Closed andychu closed 9 years ago
OK thanks for the review. I addressed all but the last one. I will do something to compare the results. I think the problem is that Decode() is fairly noisy on a small number of reports.
DONE: Updated docstring for bit_indices
Having both params and params_list is mainly because the unit tests already use a single set of params.
I removed the num_variables > 4 check, because it was arbitrary. The unit tests test 3 variables, so 4 should work.
I only used mclapply() in cases where we're iterating over the number of reports, but not say the number of cohorts. mclapply() forks processes so it has some significant memory overhead, as well as startup overhead.
UpdatePij: This is being called inside for (i in 1:max_em_iters), not mclapply?
Added the check that dimensions == 2 in ConstructFastEM.
Wrapping: I changed this variable type to size_t. num_entries and entry_size are uint32_t, but their product could be more than 4 GB, which should work fine on a 64 bit machine. I don't want to hard-code any assumptions about the machine memory size.
analysis/cpp/run.sh -- removed extra comments
OK, in association_test.R, I added TestTwoImplementations() which runs both algorithms. The L1 difference between the matrices is 9.7e-17 (not 0 curiously).
I also renamed the ugly $rmap and $map stuff, and did a few other cleanups.
PTAL.
OK good point. I changed this and the CSV now looks like this:
(I ended up using something a little different than "melt", since that was doing weird things)

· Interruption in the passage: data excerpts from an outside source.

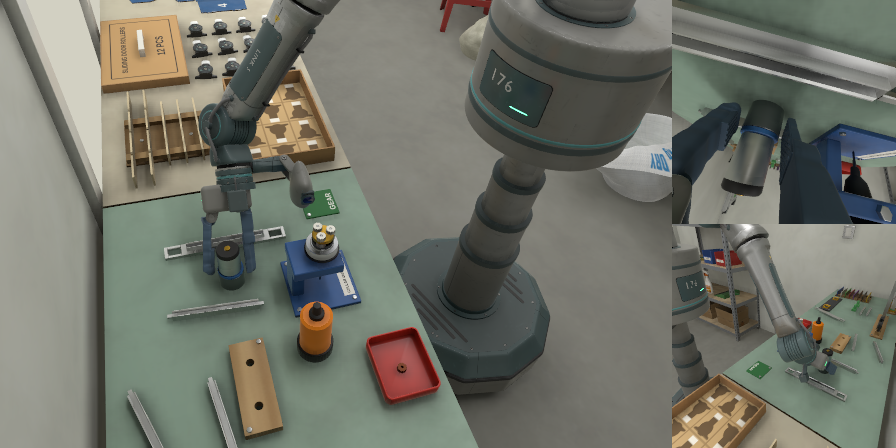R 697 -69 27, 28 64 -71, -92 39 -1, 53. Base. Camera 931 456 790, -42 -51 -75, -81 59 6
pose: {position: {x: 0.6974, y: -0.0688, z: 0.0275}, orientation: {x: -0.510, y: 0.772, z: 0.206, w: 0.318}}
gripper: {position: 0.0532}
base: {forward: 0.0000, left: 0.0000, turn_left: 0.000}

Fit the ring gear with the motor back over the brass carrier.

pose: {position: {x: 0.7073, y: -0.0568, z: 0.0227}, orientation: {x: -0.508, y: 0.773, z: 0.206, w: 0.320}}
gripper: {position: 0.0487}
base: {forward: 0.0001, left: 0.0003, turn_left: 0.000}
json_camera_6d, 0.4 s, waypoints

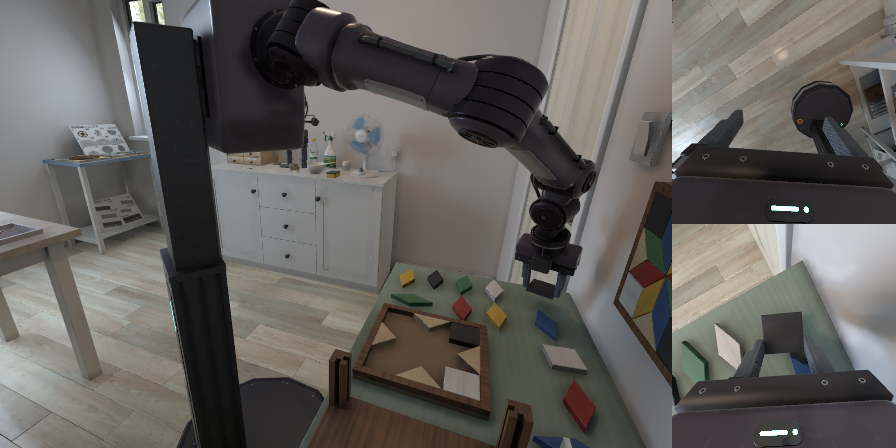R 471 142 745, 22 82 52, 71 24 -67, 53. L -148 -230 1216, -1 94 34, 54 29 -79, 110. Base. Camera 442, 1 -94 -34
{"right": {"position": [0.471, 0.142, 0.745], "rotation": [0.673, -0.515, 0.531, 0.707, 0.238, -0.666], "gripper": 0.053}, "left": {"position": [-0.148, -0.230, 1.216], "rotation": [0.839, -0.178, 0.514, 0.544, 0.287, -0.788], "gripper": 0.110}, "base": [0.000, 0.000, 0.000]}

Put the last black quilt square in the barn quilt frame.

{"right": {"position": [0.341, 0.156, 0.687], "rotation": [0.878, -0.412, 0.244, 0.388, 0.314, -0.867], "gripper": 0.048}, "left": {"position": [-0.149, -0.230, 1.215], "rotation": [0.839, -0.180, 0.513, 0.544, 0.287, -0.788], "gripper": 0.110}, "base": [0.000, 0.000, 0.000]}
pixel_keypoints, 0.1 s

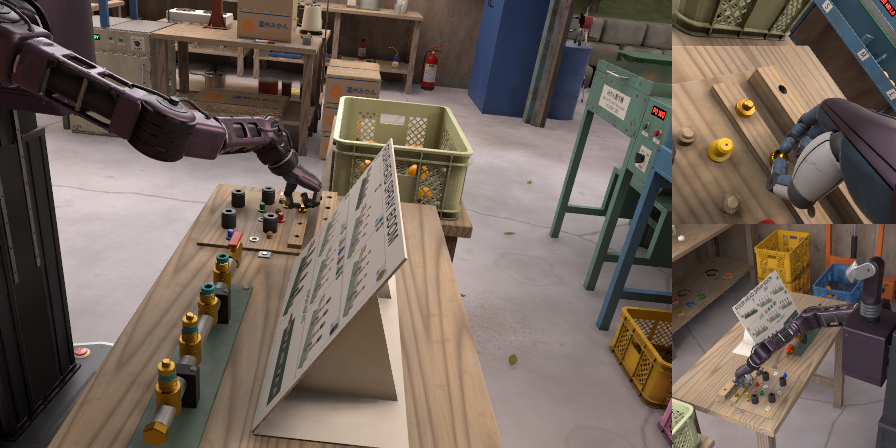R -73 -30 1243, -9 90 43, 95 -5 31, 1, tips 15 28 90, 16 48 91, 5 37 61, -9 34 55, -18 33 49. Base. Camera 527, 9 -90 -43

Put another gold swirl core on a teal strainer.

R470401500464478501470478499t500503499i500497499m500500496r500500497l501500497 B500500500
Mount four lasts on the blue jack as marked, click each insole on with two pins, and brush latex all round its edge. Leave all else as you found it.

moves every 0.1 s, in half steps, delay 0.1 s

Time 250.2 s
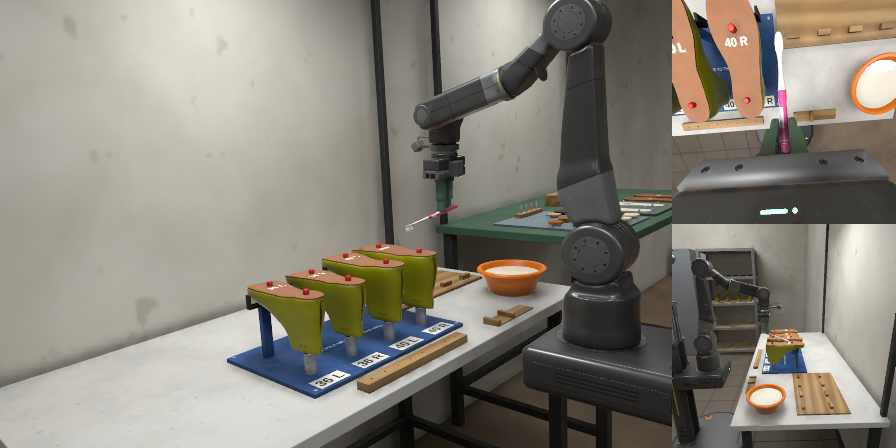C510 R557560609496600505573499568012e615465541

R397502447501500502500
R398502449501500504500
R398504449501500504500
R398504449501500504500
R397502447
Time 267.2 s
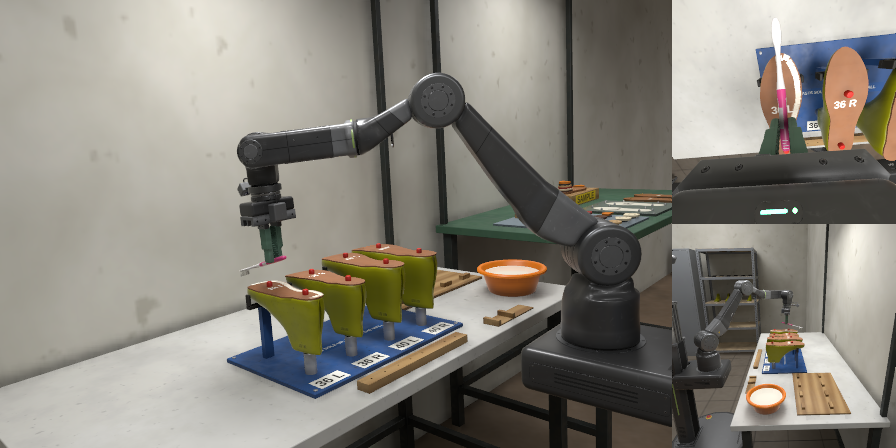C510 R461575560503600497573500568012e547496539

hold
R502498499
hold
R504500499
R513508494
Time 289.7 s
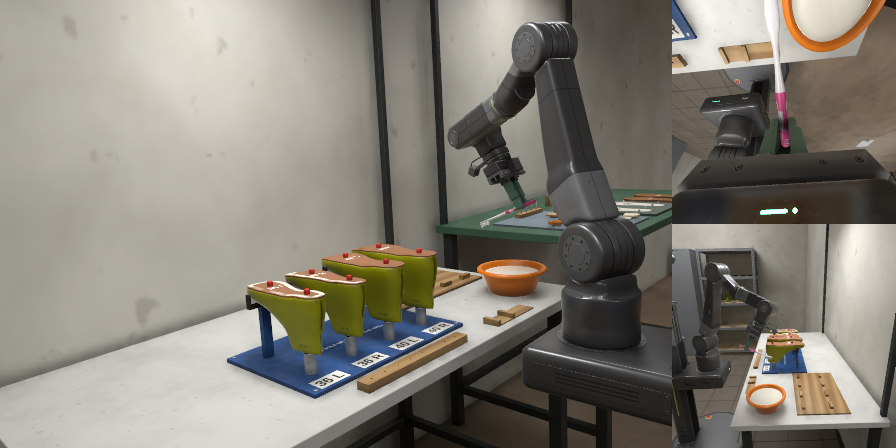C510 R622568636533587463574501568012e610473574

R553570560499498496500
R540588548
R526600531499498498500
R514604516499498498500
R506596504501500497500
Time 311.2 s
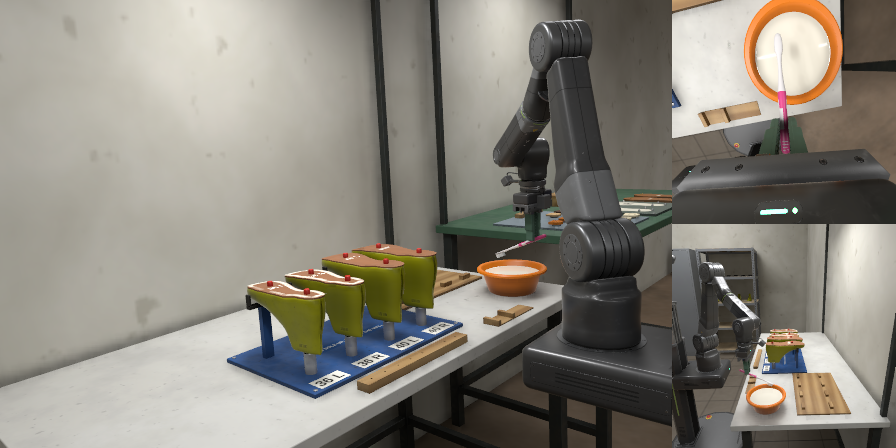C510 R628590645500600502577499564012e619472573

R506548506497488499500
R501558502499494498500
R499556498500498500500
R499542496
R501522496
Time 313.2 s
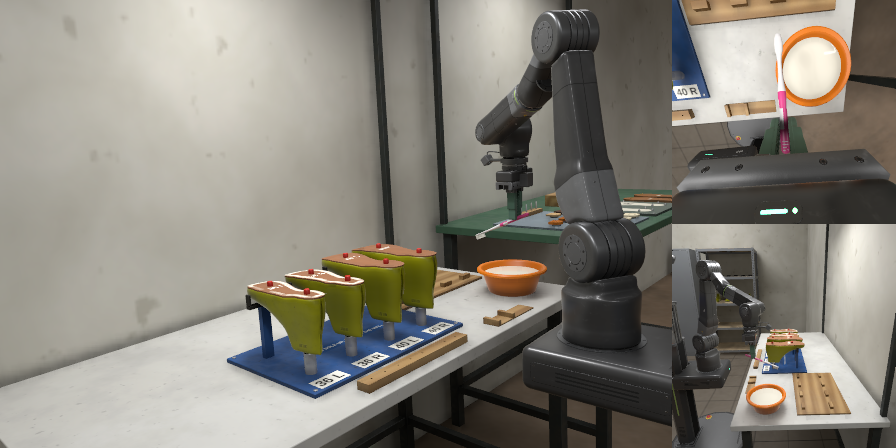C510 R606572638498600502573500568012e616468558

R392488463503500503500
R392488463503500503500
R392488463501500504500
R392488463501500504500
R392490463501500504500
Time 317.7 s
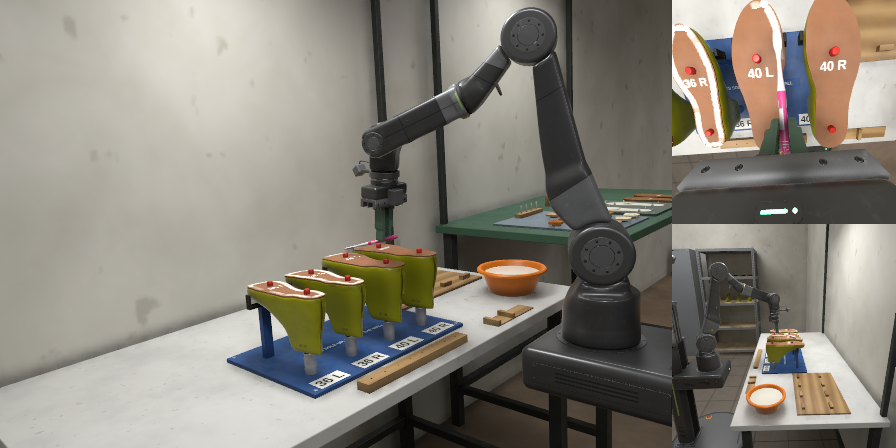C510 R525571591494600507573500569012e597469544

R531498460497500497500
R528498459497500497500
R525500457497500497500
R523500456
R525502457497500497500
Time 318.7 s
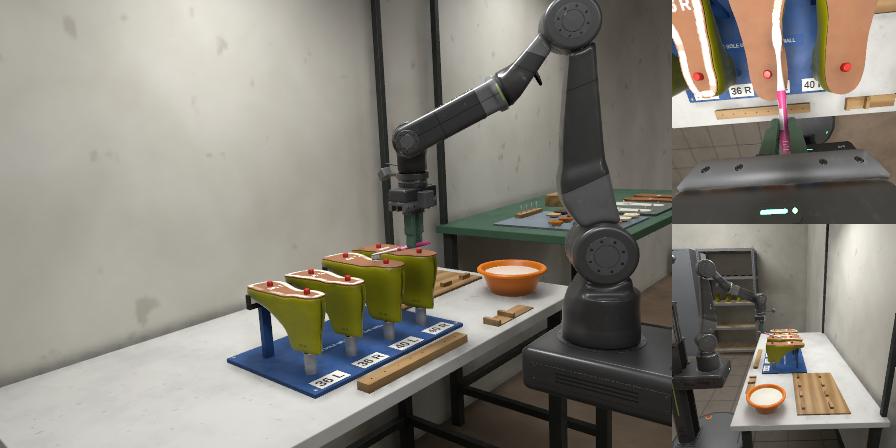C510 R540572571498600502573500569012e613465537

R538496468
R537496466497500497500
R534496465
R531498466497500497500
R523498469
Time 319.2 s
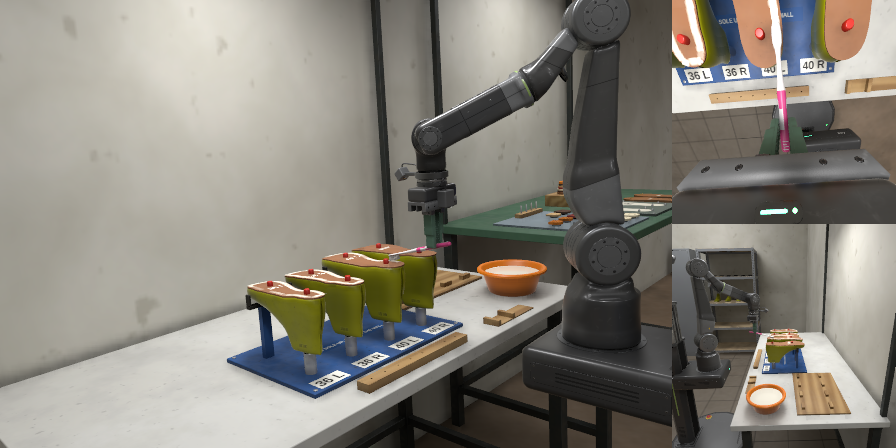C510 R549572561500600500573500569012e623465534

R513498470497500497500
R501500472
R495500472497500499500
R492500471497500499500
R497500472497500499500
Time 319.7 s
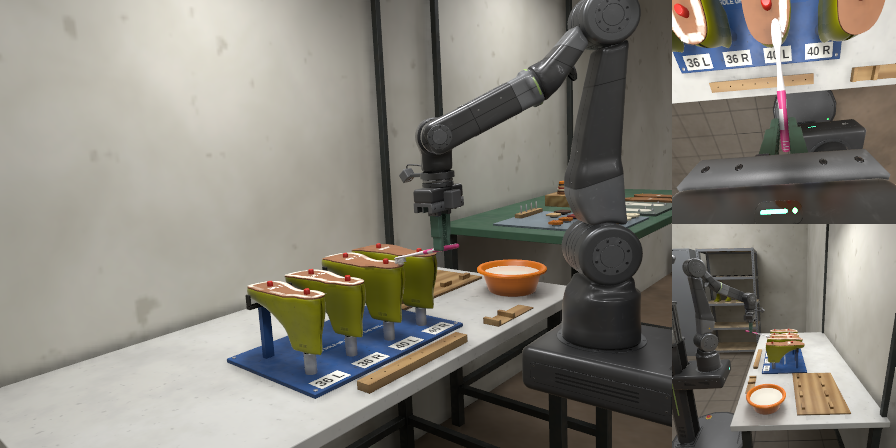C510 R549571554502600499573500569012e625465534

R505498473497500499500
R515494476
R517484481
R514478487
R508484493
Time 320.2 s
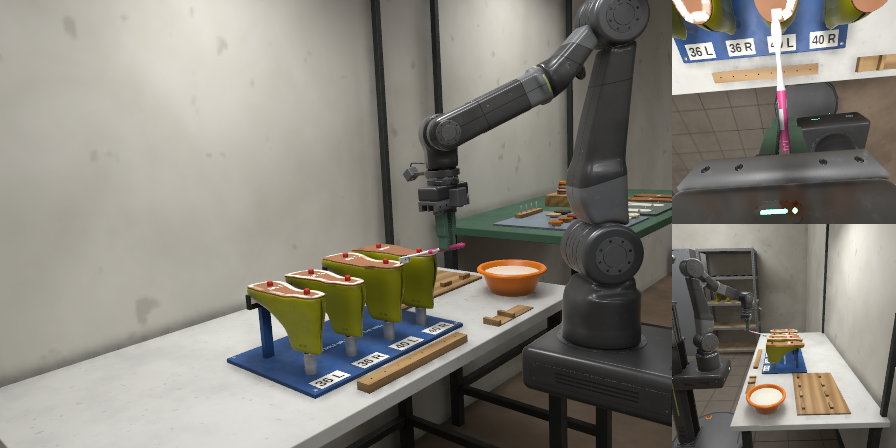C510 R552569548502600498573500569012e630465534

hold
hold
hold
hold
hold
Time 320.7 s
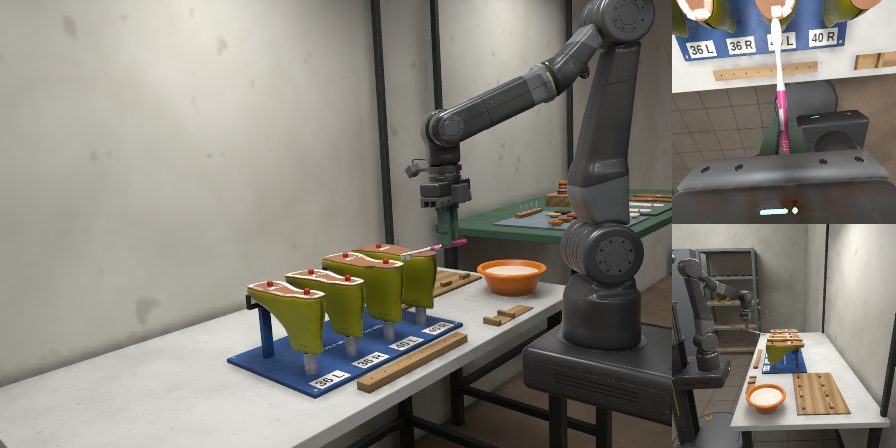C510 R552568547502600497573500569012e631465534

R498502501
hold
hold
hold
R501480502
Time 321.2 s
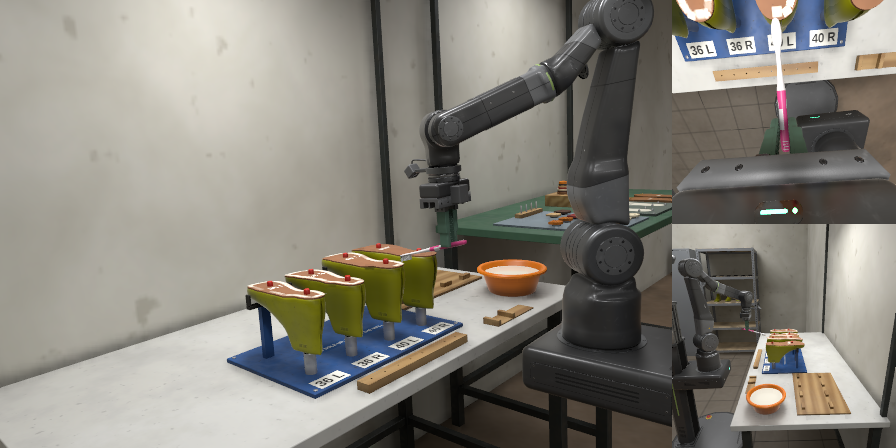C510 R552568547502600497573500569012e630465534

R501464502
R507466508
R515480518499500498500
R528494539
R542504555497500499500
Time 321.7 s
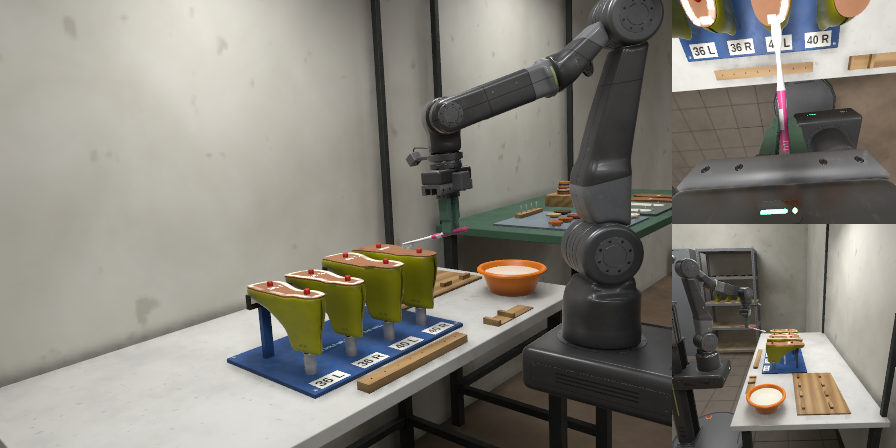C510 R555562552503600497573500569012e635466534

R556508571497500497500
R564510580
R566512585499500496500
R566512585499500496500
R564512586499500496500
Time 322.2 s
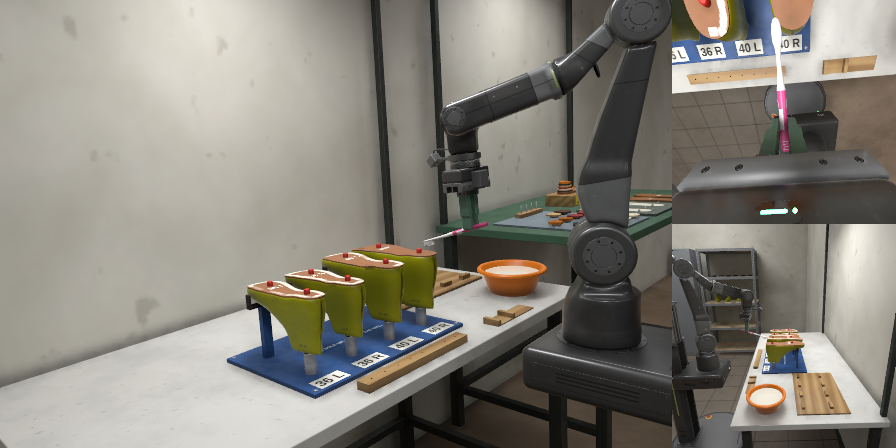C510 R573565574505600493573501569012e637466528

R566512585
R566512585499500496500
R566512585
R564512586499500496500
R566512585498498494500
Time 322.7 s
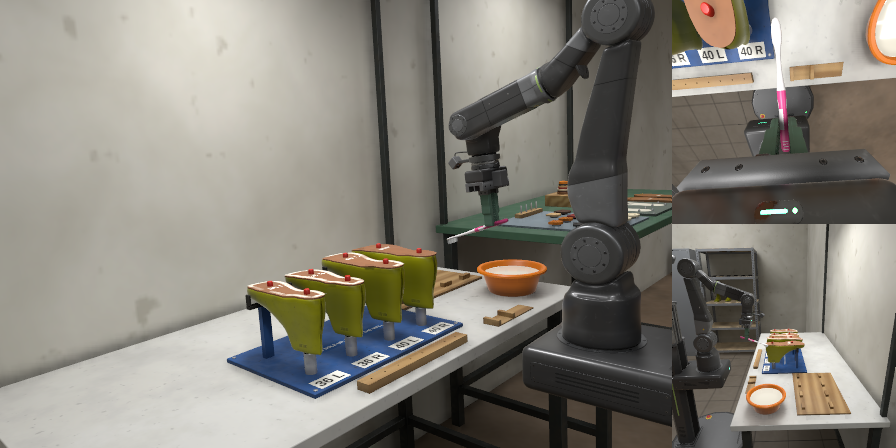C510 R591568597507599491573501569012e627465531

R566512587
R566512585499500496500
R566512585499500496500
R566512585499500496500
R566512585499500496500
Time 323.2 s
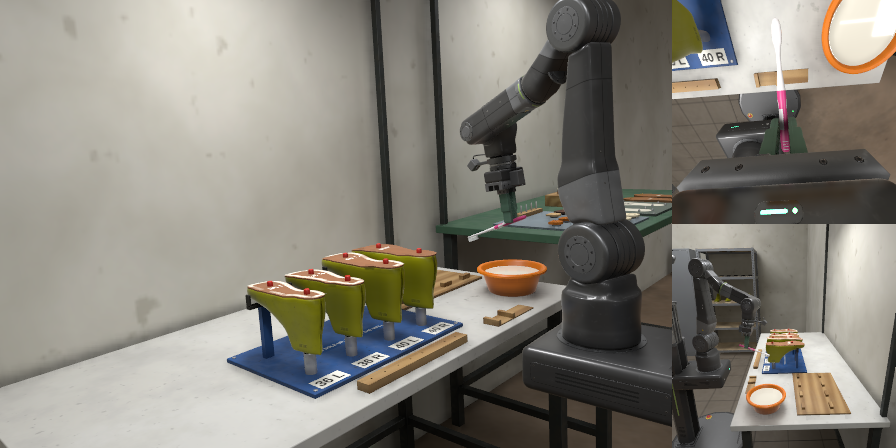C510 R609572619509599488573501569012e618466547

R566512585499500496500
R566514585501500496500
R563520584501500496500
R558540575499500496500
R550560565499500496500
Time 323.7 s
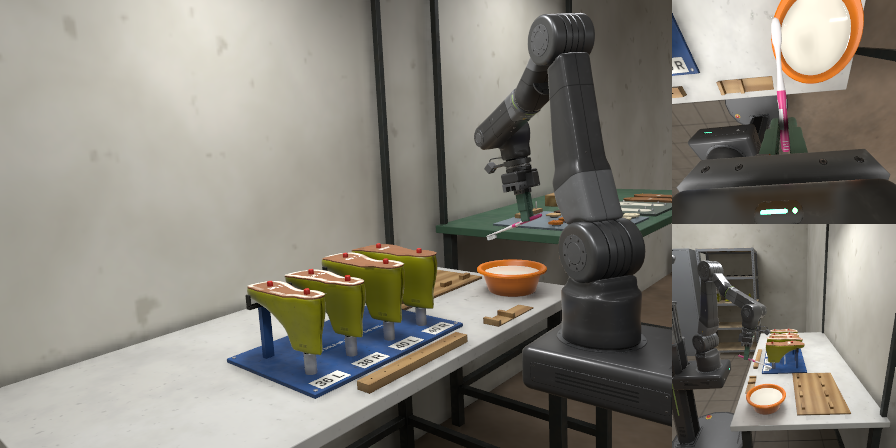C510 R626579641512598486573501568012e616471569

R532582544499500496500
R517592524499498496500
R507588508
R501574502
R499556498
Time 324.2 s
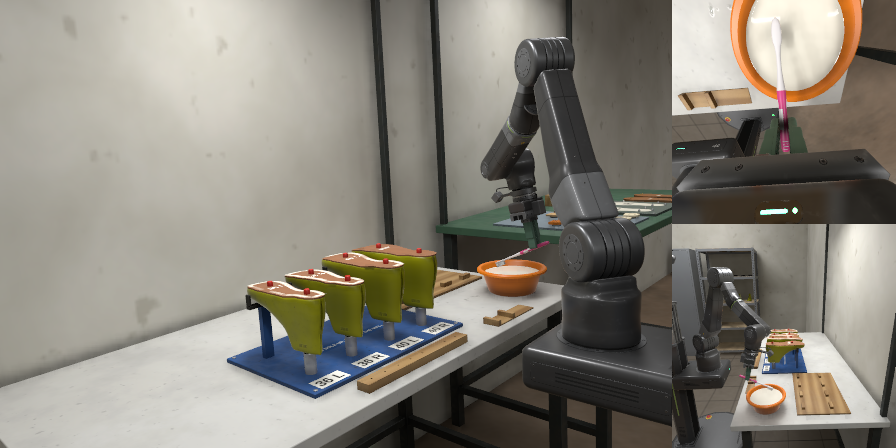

"flag..HTTPS","domain","proportion" "TRUE","bing.com",0.263930065623489 "FALSE","bing.com",0.147970233934715 "TRUE","yahoo.com",0.182032391377609 "FALSE","yahoo.com",0.114596102564608 "TRUE","google.com",0.190706050320775 "FALSE","google.com",0.095164303098314 "TRUE","Other",0.00340437927526885 "FALSE","Other",0.00219647380522421
Any more comments on this?
[LGTM]
Thanks Andy! Curious to know what problems you have with melt, but anything that flattens the assoc results before printing is sufficient for now.